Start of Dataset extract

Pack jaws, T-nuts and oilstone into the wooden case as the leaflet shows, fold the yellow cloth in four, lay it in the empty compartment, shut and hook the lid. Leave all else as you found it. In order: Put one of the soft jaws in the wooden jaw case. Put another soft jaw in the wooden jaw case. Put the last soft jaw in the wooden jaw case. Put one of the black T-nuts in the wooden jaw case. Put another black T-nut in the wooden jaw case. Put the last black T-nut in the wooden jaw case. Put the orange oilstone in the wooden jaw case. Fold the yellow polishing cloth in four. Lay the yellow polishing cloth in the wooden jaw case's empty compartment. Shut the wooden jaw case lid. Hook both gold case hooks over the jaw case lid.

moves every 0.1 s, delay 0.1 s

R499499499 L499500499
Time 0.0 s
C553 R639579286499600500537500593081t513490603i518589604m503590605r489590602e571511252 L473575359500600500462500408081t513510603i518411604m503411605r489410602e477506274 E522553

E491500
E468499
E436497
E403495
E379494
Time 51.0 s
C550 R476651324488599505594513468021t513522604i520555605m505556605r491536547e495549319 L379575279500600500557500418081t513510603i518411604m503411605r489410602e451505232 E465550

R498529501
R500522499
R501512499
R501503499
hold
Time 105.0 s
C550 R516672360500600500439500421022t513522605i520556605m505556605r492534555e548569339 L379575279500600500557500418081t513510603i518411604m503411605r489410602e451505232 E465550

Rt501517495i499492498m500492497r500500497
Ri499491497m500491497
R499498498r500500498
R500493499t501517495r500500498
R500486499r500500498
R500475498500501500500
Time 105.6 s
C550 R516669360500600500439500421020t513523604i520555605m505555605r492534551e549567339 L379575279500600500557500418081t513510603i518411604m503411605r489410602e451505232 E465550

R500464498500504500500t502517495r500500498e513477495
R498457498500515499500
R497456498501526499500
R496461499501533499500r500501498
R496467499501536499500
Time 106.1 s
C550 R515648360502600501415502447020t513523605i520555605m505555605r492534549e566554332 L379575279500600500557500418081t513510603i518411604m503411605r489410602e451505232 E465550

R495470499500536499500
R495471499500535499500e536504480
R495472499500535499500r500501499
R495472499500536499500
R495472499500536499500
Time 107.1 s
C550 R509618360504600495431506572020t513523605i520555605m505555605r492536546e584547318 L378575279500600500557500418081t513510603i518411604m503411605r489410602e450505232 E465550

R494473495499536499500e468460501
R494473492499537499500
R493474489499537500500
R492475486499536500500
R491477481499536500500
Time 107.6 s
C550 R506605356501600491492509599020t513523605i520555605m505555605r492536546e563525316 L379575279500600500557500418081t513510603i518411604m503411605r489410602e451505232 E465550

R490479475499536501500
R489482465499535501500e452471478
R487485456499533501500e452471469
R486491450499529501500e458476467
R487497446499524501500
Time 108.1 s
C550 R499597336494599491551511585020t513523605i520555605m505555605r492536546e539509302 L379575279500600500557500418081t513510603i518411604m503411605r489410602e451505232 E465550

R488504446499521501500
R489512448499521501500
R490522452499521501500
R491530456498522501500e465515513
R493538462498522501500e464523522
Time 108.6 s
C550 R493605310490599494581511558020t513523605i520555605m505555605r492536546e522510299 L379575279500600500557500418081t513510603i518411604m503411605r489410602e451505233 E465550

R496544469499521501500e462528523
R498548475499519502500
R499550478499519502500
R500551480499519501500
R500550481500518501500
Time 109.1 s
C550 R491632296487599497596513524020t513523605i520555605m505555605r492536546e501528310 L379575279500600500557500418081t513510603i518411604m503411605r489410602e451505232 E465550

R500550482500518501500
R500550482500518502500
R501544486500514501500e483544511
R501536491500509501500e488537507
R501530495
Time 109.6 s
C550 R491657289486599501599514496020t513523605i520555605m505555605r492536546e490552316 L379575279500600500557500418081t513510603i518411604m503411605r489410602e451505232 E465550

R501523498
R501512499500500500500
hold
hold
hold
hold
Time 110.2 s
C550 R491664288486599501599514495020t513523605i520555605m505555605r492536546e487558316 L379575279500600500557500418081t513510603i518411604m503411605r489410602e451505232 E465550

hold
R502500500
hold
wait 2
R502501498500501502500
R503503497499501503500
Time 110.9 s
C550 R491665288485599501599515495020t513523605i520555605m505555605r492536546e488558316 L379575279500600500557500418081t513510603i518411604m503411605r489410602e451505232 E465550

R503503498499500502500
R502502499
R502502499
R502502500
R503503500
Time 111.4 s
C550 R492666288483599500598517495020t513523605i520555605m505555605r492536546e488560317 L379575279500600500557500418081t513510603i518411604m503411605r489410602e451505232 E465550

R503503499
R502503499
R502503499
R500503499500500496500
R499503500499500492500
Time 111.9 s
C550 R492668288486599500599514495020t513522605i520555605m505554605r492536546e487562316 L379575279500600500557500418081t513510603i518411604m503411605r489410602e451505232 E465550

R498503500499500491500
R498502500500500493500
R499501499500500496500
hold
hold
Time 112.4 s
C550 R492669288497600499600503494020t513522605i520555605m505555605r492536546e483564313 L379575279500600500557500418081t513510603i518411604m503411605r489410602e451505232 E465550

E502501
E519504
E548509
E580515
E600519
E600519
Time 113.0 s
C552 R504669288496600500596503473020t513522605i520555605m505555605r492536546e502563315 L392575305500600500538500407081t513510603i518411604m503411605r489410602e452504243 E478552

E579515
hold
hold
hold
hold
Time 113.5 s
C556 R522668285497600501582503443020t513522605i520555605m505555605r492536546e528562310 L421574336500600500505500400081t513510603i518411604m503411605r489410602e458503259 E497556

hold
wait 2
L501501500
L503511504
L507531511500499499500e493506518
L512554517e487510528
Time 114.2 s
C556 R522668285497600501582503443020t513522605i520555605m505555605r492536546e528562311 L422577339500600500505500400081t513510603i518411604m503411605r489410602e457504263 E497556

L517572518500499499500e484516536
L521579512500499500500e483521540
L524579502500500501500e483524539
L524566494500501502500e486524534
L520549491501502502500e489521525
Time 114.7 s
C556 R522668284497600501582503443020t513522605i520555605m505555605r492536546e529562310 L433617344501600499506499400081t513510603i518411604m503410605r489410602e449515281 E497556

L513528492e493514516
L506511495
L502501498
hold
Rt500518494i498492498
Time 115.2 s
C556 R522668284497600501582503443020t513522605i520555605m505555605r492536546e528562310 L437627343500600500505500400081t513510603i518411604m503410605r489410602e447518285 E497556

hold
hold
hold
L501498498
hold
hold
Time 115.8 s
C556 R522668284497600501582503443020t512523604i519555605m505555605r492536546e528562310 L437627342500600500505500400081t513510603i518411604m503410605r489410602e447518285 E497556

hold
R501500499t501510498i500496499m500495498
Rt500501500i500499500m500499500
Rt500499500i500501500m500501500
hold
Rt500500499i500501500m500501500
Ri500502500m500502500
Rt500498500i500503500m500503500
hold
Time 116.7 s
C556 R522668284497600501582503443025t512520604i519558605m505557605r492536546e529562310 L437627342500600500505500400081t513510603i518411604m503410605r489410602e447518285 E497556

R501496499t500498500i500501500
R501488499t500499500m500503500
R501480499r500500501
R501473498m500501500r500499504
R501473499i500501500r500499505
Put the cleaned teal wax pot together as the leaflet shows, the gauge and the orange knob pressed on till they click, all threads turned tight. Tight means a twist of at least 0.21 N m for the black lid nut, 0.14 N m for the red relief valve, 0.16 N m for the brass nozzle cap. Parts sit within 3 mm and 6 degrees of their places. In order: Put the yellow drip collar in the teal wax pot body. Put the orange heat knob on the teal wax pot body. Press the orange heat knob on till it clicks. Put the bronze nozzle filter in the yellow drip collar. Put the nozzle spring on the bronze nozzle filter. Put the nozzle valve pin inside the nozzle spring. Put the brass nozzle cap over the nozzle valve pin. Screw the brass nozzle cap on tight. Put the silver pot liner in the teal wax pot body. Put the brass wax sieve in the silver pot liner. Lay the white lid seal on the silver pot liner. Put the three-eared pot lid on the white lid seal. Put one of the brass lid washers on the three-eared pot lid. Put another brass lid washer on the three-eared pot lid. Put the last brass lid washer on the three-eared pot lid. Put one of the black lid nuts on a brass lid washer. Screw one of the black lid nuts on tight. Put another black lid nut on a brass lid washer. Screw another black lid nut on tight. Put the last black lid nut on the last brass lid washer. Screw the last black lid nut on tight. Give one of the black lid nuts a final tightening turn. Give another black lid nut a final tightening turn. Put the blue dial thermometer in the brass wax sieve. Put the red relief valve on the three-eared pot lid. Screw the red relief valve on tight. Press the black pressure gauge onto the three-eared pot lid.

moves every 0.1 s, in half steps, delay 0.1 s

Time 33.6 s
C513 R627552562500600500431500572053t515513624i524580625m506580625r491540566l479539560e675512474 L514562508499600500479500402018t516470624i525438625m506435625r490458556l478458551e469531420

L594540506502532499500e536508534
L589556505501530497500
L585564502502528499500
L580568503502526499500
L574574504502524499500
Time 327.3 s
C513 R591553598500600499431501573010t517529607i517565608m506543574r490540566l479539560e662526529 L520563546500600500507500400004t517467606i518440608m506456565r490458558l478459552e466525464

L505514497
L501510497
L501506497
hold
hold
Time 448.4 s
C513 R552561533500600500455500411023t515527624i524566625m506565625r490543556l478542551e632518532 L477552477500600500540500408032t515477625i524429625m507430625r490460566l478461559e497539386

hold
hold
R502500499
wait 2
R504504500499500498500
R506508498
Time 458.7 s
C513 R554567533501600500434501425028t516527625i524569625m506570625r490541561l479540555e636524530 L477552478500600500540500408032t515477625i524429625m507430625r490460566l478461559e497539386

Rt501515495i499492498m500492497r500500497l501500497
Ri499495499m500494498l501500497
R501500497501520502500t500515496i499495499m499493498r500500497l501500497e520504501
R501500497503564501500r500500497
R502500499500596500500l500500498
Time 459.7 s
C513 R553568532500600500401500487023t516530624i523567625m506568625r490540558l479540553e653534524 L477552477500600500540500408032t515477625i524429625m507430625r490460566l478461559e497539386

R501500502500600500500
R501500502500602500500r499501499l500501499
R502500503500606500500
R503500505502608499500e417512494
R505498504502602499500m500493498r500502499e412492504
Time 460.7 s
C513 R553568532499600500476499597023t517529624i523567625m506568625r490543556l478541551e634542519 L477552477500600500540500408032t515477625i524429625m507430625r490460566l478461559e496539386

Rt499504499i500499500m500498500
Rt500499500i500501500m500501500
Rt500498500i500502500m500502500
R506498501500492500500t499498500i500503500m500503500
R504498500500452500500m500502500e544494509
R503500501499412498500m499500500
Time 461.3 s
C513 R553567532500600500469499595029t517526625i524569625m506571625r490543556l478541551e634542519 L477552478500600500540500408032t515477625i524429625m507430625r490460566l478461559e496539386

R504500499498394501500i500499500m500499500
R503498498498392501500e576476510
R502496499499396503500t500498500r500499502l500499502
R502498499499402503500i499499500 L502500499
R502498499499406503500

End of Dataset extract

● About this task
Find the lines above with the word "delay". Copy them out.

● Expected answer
moves every 0.1 s, delay 0.1 s
moves every 0.1 s, in half steps, delay 0.1 s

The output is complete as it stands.